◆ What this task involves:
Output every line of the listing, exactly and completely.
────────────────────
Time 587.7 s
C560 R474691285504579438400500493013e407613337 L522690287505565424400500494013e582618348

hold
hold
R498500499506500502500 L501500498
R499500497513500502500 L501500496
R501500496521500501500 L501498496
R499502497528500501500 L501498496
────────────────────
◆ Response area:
Time 587.7 s
C560 R474691285504579438400500493013e407613337 L522690287505565424400500494013e582618348

hold
hold
R498500499506500502500 L501500498
R499500497513500502500 L501500496
R501500496521500501500 L501498496
R499502497528500501500 L501498496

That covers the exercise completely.